Under this provision, Subdivision, partition or any transfer after publication of notification under section 11, without prior permission of the State Government shall be void and inoperative. Section 16 gives power to the State Government to acquire land for the purposes of this Act and sub section (4) thereof, empowers the State Government to acquire land, according to the provisions of Part II of Schedule A, thereto. Sub-section (4) of Section 16 reads thus :-

"16.(4). For the purpose of resettling displaced persons on land, the State Government may, subject to any rules made in this behalf, acquire land from holdings in the benefited zone or from any village or area specified under section 10 as far as practicable according to the provisions of Part II of Schedule A hereto."

In the instant petition, undisputedly, the petitioners' case is covered under clause (b) of Part II of Schedule A and the proviso thereto, of the Act of 1976. Clause (b) of Part II of Schedule A and the proviso read thus :

Schedule A of Part II, clause (b):

Size of the holding

(b) More than 3 Hectares and 23.75 Ares (8 acres) and not more than 4 Hectares and 85.62 Ares (12 acres).

Area to be acquired in Hectares.

The area in excess of 3 Hectares and 23.75 Ares (8) acres but not more than 80.94 Ares (2 acres)"

"Provided that in the case of a holding falling under clause (b) no land from such holding be acquired if the acquisition results in reducing the size of the holding to less than 3 Hectares and 23.75 Ares (8 acres)."

The petitioners' total holding, including the suit lands, is 4 Hectares and 61 Ares, therefore falls under the aforesaid clause. The expression "holding" referred in this provision is defined under Section 2(10) which reads thus:

"holding" means the total land held by a person as occupant or tenant or as both."

The expression "occupant" in the definition of holding has not been further defined under the Act of 1976. However, sub-section (15) of section 2 provides that the words and expressions used in the Act of 1976 but not defined shall have the meaning respectively assigned to them in the Code. In view thereof, we looked into the provisions of the Code and found that the word "occupant" is defined under section 2(23) which reads thus:-

"(23) "Occupant" means a holder in actual possession of unalienated land, other than a tenant or Government lessee; provided that, where a holder in actual possession is a tenant the land holder or the superior landlord, as the case may be, shall be deemed to be the occupant."

The definition of "to hold land" or "to be a land-holder or holder of land" as defined under section 2(12) of the Code is also relevant in the present petition, to determine whether the petitioners could be termed as "land holders" or "holder of land". The said definition reads thus :-

"to hold land" or "to be a land holder or holder of land" means to be lawfully in possession of land, whether such possession is actual or not."

7. In the light of the aforesaid provisions, we shall, now, consider the submission of Mr. Ingale, learned counsel for the petitioner.
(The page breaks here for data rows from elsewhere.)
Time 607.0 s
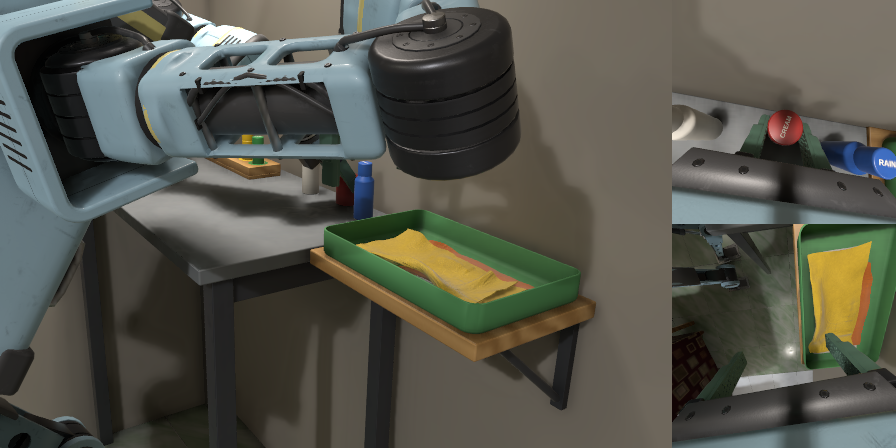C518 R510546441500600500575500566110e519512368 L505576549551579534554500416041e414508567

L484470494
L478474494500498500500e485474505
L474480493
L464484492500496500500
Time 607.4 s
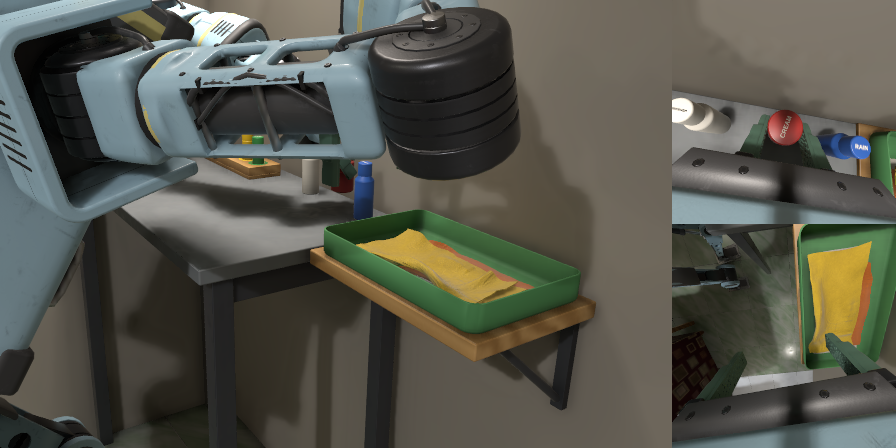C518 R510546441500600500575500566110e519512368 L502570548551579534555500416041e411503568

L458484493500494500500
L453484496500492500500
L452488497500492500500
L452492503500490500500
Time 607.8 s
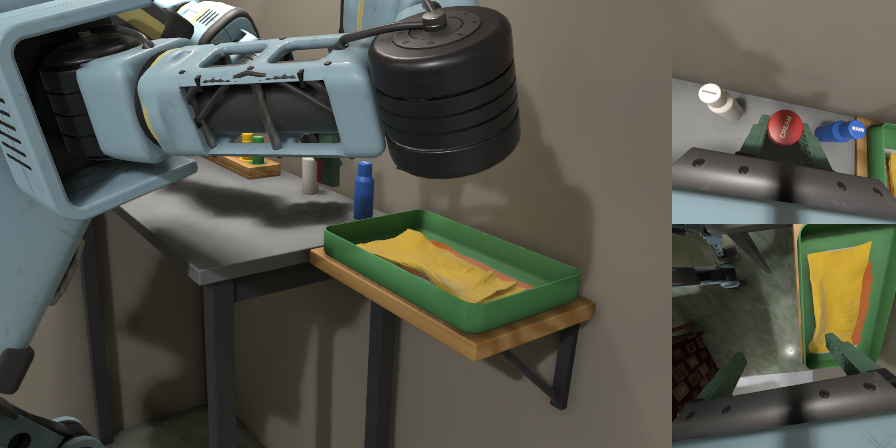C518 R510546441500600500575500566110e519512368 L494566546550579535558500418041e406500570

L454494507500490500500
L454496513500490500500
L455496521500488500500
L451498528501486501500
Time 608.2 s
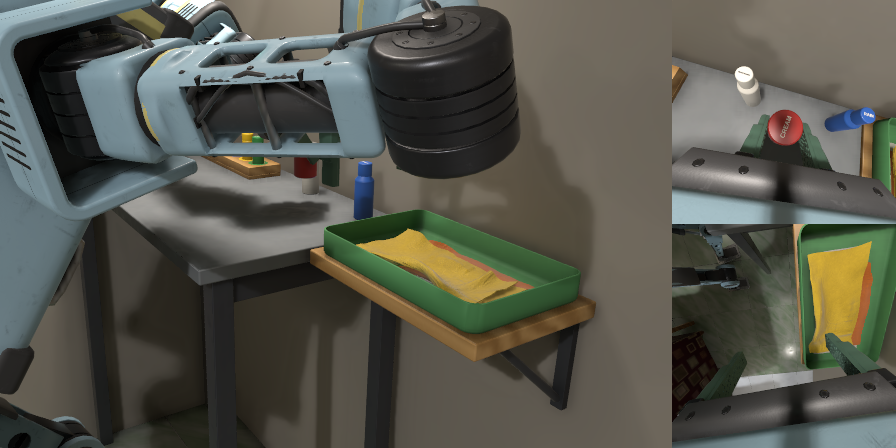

However, before we proceed, we would like to note the relevant dates of the notifications under the provisions of the Act of 1976 and Act of 1894. The notification under section 11 of the Act of 1976 was issued on 2nd November, 1978. Section 4 notification under the Act of 1894 was issued on 5th July, 1990 and the notice under section 4(1) was issued to the petitioners on 9th August, 1990. Section 6 notification under the Act of 1894 was issued on 25th November, 1990.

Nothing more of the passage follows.